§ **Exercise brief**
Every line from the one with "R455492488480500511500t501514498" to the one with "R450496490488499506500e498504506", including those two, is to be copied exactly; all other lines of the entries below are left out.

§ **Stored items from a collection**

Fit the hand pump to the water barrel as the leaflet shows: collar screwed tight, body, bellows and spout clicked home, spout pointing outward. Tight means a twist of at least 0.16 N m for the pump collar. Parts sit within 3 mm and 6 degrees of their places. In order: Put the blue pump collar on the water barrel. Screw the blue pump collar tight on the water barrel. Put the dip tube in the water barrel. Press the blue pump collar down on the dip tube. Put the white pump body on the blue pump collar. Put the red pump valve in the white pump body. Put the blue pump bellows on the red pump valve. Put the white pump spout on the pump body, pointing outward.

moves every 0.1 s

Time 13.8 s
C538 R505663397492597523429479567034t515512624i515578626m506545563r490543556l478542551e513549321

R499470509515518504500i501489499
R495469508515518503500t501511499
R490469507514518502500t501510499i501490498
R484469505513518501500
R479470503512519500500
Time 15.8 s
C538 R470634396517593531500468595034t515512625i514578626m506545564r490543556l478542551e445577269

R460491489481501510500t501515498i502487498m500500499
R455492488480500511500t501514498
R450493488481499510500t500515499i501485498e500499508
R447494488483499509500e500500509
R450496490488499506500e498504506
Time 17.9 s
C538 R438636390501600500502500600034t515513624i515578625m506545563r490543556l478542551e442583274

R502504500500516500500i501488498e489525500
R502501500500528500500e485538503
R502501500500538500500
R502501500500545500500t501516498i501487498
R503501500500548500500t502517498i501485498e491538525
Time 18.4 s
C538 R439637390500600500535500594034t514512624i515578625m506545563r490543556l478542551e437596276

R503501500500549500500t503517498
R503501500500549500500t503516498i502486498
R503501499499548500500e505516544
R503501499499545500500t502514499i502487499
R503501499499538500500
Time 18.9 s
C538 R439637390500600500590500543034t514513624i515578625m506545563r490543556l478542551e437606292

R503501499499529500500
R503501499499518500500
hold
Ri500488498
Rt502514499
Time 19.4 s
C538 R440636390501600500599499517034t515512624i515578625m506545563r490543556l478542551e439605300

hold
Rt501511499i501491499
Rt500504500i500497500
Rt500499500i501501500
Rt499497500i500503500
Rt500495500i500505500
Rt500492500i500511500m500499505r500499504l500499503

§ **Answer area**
R455492488480500511500t501514498
R450493488481499510500t500515499i501485498e500499508
R447494488483499509500e500500509
R450496490488499506500e498504506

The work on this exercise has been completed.